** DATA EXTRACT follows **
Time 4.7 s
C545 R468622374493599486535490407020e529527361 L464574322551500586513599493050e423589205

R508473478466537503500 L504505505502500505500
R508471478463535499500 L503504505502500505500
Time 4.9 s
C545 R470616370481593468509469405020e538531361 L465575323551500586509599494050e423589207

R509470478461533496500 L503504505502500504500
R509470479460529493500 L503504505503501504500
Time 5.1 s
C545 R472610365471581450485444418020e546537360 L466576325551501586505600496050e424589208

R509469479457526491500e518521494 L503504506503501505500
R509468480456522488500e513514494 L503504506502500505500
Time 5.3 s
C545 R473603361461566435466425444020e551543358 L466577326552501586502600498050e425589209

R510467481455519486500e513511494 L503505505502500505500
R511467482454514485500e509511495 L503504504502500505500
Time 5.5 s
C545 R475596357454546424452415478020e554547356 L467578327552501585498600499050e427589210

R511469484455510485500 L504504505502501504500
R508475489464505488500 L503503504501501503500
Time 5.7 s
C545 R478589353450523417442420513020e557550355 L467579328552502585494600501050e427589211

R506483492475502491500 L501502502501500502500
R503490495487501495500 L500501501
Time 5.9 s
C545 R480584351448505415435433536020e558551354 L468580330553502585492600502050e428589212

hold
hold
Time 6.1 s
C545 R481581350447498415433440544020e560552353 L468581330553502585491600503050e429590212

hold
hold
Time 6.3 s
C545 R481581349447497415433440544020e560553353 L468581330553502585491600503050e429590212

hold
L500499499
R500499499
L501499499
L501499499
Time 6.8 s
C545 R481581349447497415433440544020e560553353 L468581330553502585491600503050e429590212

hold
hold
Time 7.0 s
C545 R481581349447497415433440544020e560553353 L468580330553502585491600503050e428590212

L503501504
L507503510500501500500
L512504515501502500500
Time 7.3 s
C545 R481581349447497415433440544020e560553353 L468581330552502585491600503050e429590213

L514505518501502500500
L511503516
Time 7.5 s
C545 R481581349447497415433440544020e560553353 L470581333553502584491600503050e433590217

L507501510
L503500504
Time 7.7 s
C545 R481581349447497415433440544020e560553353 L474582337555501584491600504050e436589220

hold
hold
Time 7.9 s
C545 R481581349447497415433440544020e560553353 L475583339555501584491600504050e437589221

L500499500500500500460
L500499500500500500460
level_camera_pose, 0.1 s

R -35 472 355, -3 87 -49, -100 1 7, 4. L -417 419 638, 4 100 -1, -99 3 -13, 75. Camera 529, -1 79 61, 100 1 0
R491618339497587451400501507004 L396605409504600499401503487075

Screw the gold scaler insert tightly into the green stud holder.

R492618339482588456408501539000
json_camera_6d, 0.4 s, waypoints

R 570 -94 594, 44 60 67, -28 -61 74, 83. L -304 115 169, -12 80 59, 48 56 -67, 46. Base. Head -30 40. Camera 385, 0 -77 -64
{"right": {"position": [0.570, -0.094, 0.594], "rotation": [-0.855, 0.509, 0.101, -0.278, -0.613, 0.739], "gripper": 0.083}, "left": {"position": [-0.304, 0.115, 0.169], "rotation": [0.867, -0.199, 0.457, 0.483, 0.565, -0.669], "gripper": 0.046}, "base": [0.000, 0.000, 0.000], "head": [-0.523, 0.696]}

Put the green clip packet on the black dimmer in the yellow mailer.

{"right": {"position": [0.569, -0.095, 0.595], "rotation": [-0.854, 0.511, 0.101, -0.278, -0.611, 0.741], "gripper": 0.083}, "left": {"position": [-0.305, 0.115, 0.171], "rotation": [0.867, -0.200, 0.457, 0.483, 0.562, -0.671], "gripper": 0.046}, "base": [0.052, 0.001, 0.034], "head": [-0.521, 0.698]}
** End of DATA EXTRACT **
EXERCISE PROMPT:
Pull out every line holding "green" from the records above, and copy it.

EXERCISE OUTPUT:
Screw the gold scaler insert tightly into the green stud holder.
Put the green clip packet on the black dimmer in the yellow mailer.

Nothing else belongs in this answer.